Making the substitutions $\displaystyle \frac{1-x}{x} = a, \frac{1-y}{y} = b$ and $\displaystyle \frac{1-z}{z} = c$,
Then, $abc = 1$ and
$\begin{align}\displaystyle \sum\limits_{cyc} x(1-z) &= \sum\limits_{cyc} \frac{c}{(1+c)(1+a)} \\&= \frac{\sum\limits_{cyc} c(1+b)}{(1+a)(1+b)(1+c)} \\ &= \frac{\sum\limits_{cyc} c(1+b)}{1+\sum\limits_{cyc} a + \sum_{cyc} ab + abc} = \frac{\sum\limits_{cyc} a + \sum_{cyc} ab}{2+\sum\limits_{cyc} a + \sum_{cyc} ab}\end{align}$
Assume the minimum value of $\sum\limits_{cyc} x(1-z)$ is $m$ (a minumum exists since $\sum\limits_{cyc} x(1-z) > 0$).

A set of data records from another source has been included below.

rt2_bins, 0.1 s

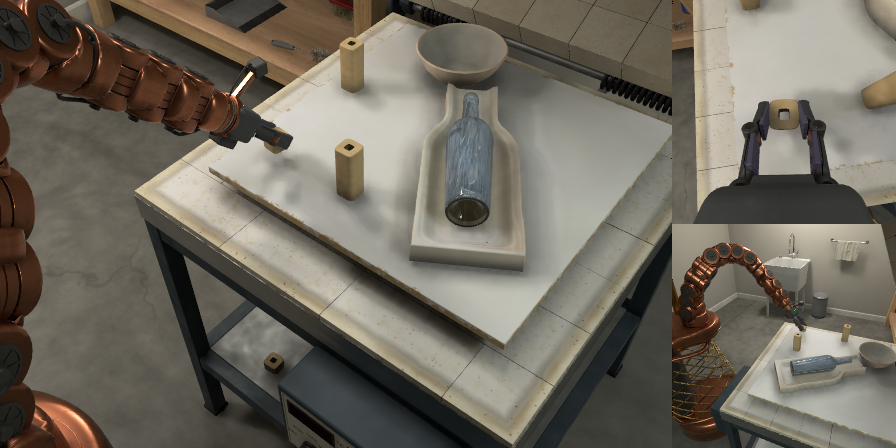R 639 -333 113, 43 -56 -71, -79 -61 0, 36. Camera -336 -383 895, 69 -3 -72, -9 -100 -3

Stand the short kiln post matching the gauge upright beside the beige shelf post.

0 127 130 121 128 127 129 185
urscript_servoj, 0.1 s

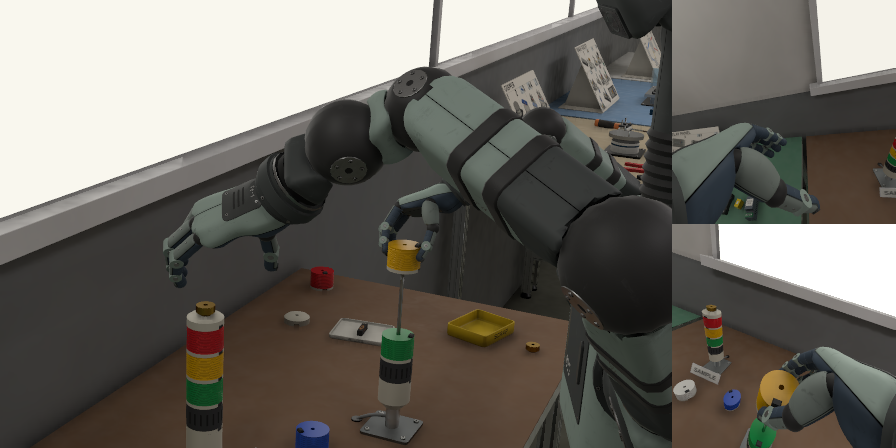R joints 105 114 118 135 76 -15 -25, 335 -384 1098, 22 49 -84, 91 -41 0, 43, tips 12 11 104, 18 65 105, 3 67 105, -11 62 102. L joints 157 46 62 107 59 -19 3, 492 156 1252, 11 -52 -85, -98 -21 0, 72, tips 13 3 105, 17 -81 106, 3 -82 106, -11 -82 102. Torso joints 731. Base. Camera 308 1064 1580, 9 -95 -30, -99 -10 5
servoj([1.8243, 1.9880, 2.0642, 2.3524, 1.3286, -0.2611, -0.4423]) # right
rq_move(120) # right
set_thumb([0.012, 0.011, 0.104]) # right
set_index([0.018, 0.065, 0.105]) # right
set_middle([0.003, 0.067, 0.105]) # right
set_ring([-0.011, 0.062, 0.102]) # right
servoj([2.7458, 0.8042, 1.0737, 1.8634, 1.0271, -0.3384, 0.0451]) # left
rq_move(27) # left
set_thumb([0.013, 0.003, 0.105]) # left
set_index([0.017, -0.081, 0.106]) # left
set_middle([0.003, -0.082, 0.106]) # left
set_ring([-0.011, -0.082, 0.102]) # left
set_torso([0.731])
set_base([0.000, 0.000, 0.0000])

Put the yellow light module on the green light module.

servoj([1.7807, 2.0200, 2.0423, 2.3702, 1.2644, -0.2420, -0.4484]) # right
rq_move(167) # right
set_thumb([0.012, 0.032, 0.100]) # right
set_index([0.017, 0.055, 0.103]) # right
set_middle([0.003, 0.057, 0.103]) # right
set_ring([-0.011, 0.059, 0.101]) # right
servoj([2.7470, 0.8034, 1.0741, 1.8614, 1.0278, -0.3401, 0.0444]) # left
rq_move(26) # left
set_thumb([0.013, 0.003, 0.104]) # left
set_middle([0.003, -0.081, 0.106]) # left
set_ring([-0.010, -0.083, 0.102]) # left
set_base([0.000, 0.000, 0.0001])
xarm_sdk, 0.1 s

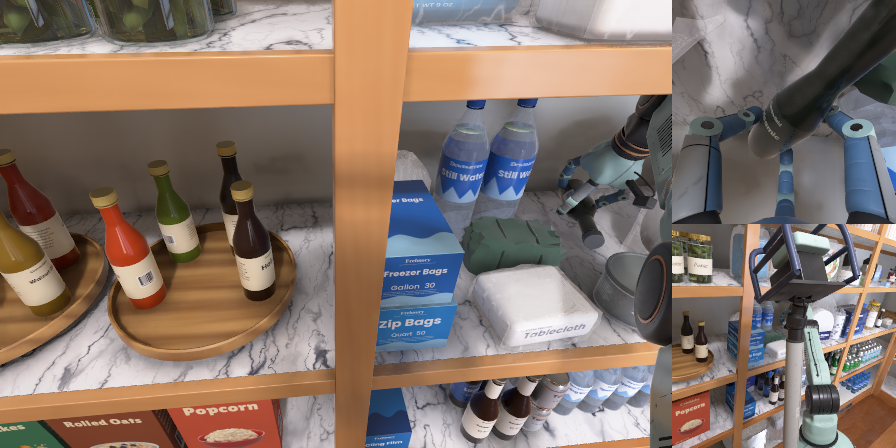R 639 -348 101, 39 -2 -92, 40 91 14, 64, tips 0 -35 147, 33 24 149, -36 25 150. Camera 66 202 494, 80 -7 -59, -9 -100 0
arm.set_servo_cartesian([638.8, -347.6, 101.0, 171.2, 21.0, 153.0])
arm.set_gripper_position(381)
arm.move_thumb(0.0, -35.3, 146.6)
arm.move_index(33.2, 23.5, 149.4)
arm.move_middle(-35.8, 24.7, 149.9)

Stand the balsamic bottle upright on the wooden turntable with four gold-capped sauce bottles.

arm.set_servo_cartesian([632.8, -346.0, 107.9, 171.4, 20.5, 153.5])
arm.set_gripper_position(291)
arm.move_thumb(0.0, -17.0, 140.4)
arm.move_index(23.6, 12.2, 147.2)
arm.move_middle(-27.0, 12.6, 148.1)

Then, $\displaystyle \sum\limits_{cyc} a + \sum\limits_{cyc} ab \ge m\left(2+\sum\limits_{cyc}a + \sum\limits_{cyc} ab\right)$
i.e. $\displaystyle \sum\limits_{cyc} a + \sum\limits_{cyc} ab \ge \frac{2m}{1-m}$.
But, we know $\displaystyle \sum\limits_{cyc} a \ge 3\sqrt[3]{abc} = 3$ and $\displaystyle \sum\limits_{cyc} ab \ge 3\sqrt[3]{a^2b^2c^2} = 3$ (from Am-Gm inequality and $abc = 1$)
Thus, $\displaystyle \frac{2m}{1-m} = 6 \implies m = \frac{3}{4}$.
2nd approach:
$\displaystyle xyz = (1-x)(1-y)(1-z) \implies \sum\limits_{cyc} x(1-z) = \sum\limits_{cyc} x - \sum\limits_{cyc} xy = 1-2xyz$
and, $\displaystyle xyz = \frac{1}{\prod\limits_{cyc} \left(1+\frac{1-x}{x}\right)} \le \frac{1}{\prod\limits_{cyc} 2\sqrt{\frac{1-x}{x}}} = \frac{1}{8}$ (by Am-Gm inequality)
Thus, $\displaystyle \sum\limits_{cyc} x(1-z) \ge \frac{3}{4}$